今日話題:徐玉玉案另類解讀 打擊電信詐騙究竟有多難

  山東女生徐玉玉,遭遇“助學金”電信詐騙騙局後,不幸因心臟驟停猝死。而今,六名嫌犯悉數落網。媒體報道里,他們身上有兩個標籤,一是基本和一個被稱之為“詐騙之鄉”的小城市有牽連,二是年輕且貧窮、人生不順。針對這兩方面都有充分的報道和討論。詐騙加害者人羣的社會化特徵,確實是一個非常值得探討的緯度。那麼,到底該怪貧窮呢?還是該怪地域呢?恐怕沒這麼簡單。…[詳細]

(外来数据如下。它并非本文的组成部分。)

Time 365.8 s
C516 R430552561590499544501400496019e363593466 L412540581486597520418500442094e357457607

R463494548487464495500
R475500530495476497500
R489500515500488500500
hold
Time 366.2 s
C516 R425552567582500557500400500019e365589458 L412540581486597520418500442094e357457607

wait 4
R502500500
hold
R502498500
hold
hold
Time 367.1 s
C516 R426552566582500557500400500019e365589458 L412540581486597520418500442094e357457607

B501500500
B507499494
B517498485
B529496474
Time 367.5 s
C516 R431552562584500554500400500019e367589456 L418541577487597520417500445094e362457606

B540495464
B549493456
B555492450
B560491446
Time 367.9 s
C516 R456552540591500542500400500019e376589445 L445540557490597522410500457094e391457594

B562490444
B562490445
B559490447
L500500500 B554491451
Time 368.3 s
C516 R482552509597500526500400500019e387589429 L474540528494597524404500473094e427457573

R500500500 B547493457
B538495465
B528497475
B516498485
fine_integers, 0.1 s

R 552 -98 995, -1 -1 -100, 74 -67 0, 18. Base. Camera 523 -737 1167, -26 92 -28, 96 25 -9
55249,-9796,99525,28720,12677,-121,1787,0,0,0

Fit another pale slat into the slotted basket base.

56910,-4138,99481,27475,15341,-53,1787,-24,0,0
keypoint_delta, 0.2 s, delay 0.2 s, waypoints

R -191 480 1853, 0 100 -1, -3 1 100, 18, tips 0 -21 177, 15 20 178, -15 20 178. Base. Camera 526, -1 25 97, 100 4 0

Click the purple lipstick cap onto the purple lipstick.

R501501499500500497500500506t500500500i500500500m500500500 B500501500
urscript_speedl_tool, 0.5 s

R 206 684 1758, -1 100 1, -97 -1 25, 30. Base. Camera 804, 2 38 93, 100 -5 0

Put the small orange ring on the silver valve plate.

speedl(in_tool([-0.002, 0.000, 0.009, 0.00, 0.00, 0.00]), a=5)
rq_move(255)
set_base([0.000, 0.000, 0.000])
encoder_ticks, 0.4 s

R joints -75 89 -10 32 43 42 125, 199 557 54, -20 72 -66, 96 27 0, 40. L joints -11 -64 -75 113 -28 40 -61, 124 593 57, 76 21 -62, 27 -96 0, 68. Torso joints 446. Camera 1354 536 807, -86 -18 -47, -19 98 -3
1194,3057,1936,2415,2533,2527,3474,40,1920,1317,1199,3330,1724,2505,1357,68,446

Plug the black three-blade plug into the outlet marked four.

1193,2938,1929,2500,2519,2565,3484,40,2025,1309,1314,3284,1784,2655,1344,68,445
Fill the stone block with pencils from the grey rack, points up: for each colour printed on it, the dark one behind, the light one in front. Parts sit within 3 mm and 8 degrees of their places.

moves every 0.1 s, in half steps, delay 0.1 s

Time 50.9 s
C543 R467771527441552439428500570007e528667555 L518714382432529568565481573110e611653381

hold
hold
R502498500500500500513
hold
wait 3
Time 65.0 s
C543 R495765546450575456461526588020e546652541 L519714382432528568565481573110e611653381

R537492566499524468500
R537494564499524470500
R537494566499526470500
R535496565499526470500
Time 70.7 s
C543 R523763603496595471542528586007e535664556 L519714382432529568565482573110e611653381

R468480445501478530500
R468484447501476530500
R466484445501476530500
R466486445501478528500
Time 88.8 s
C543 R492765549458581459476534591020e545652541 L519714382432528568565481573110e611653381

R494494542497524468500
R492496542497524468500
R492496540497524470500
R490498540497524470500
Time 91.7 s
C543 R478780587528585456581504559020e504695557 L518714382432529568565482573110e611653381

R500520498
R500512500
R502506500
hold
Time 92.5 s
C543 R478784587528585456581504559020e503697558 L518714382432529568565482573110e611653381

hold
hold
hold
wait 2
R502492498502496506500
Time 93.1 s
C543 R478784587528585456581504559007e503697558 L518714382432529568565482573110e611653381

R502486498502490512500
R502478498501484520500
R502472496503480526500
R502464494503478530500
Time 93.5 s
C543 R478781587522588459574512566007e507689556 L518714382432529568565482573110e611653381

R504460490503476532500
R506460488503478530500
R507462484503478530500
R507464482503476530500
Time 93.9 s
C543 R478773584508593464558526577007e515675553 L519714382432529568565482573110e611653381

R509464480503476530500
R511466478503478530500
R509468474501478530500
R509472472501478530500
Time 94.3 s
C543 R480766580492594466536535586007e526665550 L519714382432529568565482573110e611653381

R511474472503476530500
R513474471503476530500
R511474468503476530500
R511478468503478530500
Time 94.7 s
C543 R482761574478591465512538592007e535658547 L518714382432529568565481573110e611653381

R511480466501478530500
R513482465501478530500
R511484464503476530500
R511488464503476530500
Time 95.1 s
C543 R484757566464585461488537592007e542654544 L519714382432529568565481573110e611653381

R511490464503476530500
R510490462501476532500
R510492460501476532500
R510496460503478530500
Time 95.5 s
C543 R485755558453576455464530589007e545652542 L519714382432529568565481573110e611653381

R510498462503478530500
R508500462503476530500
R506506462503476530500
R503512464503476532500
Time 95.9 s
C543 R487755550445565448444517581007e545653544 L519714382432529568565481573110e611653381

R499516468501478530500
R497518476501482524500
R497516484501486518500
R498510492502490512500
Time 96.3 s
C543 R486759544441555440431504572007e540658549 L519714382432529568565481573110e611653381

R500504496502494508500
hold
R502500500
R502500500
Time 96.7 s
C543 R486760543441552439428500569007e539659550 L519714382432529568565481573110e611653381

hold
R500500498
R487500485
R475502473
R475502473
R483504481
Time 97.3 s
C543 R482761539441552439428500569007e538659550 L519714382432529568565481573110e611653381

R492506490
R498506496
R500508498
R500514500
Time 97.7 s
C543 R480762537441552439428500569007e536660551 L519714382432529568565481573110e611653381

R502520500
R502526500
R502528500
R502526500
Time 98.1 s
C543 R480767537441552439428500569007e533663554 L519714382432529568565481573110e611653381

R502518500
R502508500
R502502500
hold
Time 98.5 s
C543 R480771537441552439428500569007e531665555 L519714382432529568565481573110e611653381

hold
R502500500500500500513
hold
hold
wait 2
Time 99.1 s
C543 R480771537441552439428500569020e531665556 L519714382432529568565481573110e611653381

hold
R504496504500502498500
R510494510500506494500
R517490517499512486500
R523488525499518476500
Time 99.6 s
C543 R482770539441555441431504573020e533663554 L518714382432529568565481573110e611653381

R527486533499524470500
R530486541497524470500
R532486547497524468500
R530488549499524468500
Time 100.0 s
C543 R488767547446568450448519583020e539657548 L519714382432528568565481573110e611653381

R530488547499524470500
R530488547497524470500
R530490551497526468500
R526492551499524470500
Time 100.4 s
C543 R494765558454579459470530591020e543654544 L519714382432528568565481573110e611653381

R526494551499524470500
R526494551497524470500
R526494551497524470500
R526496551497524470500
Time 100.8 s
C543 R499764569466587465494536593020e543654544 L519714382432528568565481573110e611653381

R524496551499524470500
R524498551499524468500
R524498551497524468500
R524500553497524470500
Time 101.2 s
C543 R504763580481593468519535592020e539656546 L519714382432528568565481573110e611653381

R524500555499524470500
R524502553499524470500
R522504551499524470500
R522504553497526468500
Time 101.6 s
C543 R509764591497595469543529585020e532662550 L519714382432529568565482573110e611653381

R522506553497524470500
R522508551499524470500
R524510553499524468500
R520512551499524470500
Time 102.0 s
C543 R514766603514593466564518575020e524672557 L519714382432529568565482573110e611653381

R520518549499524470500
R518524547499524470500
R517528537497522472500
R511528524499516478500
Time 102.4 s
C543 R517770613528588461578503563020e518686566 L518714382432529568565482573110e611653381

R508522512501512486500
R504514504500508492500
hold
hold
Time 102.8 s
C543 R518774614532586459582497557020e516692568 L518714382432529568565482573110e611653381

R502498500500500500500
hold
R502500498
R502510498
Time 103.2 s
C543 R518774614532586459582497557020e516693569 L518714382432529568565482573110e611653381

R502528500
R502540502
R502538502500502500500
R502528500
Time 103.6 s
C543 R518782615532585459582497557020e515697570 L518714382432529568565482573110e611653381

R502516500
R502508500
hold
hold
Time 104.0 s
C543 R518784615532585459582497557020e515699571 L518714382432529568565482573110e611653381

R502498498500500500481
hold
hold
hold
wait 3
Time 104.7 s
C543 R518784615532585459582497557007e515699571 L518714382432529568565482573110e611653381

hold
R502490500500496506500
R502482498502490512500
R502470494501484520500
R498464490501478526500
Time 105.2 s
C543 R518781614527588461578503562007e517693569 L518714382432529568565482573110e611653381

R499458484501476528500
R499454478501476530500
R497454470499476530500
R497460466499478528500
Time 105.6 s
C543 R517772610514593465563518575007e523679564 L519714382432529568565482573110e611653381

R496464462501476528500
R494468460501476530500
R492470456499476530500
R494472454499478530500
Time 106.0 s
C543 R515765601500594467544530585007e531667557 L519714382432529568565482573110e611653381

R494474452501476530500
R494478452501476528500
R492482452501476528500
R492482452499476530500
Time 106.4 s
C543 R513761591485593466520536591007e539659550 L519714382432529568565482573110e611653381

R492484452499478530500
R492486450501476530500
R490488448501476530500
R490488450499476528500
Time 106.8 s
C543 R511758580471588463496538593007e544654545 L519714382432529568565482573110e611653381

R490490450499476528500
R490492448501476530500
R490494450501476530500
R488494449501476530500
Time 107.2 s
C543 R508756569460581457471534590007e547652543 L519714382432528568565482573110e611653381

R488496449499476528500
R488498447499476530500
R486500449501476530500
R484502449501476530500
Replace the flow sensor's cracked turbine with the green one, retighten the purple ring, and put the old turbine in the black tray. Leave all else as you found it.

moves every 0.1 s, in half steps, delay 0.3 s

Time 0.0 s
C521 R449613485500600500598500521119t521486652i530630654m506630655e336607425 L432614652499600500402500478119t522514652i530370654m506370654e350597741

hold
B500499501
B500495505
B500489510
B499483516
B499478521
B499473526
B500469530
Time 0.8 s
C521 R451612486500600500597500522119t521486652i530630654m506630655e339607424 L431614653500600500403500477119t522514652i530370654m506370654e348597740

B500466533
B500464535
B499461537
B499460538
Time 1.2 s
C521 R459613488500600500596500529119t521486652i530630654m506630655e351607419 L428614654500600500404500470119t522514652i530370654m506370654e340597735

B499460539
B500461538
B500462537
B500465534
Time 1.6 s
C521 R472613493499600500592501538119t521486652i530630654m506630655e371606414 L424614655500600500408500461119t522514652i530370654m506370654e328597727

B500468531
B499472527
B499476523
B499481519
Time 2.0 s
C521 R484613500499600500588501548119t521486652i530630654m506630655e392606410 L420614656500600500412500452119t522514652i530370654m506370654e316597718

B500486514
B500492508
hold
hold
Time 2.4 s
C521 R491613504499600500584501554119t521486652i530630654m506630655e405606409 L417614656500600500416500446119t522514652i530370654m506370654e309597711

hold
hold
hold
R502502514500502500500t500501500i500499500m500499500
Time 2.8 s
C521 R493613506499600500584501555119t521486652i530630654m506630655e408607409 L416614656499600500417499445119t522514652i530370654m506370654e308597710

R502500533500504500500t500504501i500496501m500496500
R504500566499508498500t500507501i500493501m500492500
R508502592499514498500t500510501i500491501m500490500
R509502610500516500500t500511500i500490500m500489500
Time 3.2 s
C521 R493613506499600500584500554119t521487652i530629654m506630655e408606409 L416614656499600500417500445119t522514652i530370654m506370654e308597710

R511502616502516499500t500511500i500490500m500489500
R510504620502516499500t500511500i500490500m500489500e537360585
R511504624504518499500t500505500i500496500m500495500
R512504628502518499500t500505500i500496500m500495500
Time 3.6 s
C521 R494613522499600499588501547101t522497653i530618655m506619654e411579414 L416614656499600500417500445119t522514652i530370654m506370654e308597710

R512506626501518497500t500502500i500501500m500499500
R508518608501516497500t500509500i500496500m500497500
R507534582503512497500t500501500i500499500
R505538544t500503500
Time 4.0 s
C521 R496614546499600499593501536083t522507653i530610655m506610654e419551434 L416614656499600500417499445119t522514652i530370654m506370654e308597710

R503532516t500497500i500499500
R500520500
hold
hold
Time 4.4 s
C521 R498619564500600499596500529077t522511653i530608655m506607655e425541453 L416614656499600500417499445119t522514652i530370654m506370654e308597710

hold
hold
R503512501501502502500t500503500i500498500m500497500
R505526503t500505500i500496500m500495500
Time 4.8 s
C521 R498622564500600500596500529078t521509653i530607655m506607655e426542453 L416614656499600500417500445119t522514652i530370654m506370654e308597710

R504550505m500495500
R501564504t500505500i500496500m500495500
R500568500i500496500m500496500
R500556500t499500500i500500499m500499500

  要點速讀1不管是基層單位也好,還是基層組織也好,往往都因為各種各樣的目的,而縱容了電信詐騙。在十多年間形成了非常深厚的基礎,乃至氛圍。2“大魚”早就賺得盆滿缽滿,朝着更高一級跑去,新加入的“小魚”們抱着想發財的願望,成為最低階的操作人,他們甚至不知道上家是誰。3這些青年人從小對詐騙的氛圍耳濡目染,同時又缺乏靠得住的有前景的謀生手段。所謂的“電信詐騙之鄉”其實有非常嚴厲的打擊措施

  六名犯罪嫌疑人,五人籍貫福建,一人雖説是重慶人,可也打小起就和父母一起在福建生活。他們共同活動的地方是福建泉州市,三人來自下屬的安溪縣,另兩人所在的縣份也和安溪毗鄰。安溪是一個在十多年前的媒體報道中就和電信詐騙聯繫在一起的城市。所以,嫌犯身份一經曝光,關於“電信詐騙之鄉”的種種前塵往事和現今光景全部都被挖了個底朝天。

  然而,這些赫赫有名的“電信詐騙之鄉”早就被再三地點名和打擊,措施不可謂不嚴厲、不細緻。例如,封面新聞的報道里一位村長這麼説,“除了派發宣傳冊外、張貼標語,我們村也成立了一個老年協會,每隔2天,請老年人到挨家挨户看看,有哪些年輕人不在家,幹什麼去了。如果離開家了,我們要聯繫他們,還要向鄉上彙報。”而據法制日報,在近年來泉州市和安溪始終保持對電信詐騙的高壓嚴打態勢。所以儘管因為電信詐騙而出名,但是今年公安部開展的打擊治理電信網絡新型違法犯罪“拔釘子”專項行動中,安溪並沒有上“黑名單”。説明情況是好多了。

  安溪這次沒有上重點打擊的黑名單

  不止安溪,全國有好幾個所謂的“電信詐騙之鄉”,每個地方都有着極其嚴厲的措施,且多部門聯合實施。對管理者而言,一不小心就被一票否決了,對於普通人而言,則和詐騙沾邊便寸步難行。2014年2月,安溪尚卿鄉黨委、政府和派出所因整治電信詐騙不力,被縣綜治委“一票否決”,直接影響到該鄉領導幹部的升遷。而被確立為全國第一批打擊治理電信網絡新型違法犯罪專項行動重點整治的七個地區之一的湖南雙峯對個人都“一票否決”——對涉嫌制販假證及短信詐騙者,銀行部門不得為其辦理貸款業務;計生部門不得為其辦理二胎準生證;國土部門不得為其辦理建房批地手續;民政、社保、醫保及農村合作醫療等部門不得為其辦理社會福利保障……方方面面,寸步難行。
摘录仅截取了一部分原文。